Art on a Plate: A Pilot Evaluation of an International Initiative Designed to Promote Consumption of Fruits and Vegetables by Children
Bibliographic record
Abstract
OBJECTIVE: To evaluate the 2016 International Chefs Day cooking workshops Art on a Plate. DESIGN: Nonexperimental pretest-posttest design SETTING: Art on a Plate workshops with children from 14 countries in Asia, America, and Europe. PARTICIPANTS: A total of 433 workshop participants aged 4-14 years (mean age, 8.6 years). INTERVENTION: Instructed by a chef, children in the workshops created a self-chosen design on their plate with a spinach-fruit salad. MAIN OUTCOME MEASURES: Before and after the workshop, a questionnaire assessing liking and willingness to eat or taste; hunger was assessed using the Teddy the Bear method and emotions were assessed using the Self-assessment Manikin. The event coordinator evaluated salad intake. ANALYSIS: Linear and generalized linear (logit) mixed models were used to test statistical differences before and after the workshop.
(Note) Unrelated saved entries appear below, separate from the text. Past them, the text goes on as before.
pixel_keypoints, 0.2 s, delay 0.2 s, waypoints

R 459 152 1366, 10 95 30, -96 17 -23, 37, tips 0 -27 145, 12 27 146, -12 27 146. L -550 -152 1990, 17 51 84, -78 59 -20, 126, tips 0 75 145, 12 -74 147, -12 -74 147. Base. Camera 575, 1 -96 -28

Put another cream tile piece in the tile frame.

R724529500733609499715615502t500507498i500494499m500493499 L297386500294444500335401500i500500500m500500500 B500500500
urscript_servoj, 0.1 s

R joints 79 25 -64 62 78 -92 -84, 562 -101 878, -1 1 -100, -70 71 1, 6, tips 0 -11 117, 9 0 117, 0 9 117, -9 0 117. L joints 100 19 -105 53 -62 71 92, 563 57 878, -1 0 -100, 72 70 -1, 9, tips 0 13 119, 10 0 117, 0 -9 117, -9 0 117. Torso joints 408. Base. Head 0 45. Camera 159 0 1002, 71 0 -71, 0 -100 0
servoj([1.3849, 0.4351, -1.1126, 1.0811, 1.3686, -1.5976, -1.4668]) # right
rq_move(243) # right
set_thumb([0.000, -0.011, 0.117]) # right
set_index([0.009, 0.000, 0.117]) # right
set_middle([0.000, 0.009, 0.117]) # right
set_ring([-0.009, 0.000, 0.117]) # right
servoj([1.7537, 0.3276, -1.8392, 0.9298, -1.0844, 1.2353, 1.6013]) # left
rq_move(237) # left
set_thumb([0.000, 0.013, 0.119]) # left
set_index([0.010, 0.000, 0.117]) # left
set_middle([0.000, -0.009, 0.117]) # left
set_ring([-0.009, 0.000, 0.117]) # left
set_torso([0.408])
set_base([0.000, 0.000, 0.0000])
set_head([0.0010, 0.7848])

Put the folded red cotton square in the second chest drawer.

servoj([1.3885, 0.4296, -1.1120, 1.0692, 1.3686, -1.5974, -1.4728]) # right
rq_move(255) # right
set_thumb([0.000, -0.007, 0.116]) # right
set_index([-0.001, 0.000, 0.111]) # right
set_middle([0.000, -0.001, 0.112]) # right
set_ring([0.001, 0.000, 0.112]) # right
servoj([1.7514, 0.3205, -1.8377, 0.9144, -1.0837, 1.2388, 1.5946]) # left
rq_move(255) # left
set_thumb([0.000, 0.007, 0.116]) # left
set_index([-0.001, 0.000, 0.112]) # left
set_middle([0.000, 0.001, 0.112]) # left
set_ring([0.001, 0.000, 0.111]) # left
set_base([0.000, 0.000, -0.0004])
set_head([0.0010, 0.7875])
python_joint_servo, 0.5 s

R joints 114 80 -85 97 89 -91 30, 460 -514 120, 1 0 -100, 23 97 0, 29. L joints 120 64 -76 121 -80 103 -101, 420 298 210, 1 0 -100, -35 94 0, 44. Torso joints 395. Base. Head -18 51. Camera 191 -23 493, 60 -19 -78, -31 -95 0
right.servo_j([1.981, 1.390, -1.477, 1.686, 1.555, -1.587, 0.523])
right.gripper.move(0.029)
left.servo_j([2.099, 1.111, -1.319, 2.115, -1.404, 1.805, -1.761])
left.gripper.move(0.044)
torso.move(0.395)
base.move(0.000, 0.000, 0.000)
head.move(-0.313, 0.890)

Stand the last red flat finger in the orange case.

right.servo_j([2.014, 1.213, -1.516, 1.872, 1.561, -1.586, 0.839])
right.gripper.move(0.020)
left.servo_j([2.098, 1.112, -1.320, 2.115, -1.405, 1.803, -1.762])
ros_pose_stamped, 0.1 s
RESULTS: The workshop resulted in a small increase in liking (n = 409; P = .02) and person control (n = 375; P < .001) and a decrease in hunger (n = 379; P < .001). A total of 30% of children increased their liking scores, 18% decreased them, and 52% did not change them. Significant associations of liking and change in liking with salad intake were in the expected direction. CONCLUSION AND IMPLICATIONS: This study showed the positive effect of a cooking workshop on children's salad liking across a selection of countries worldwide. Further research and novel methods are needed to evaluate the long-term effectiveness of cooking activities in real-life settings across countries.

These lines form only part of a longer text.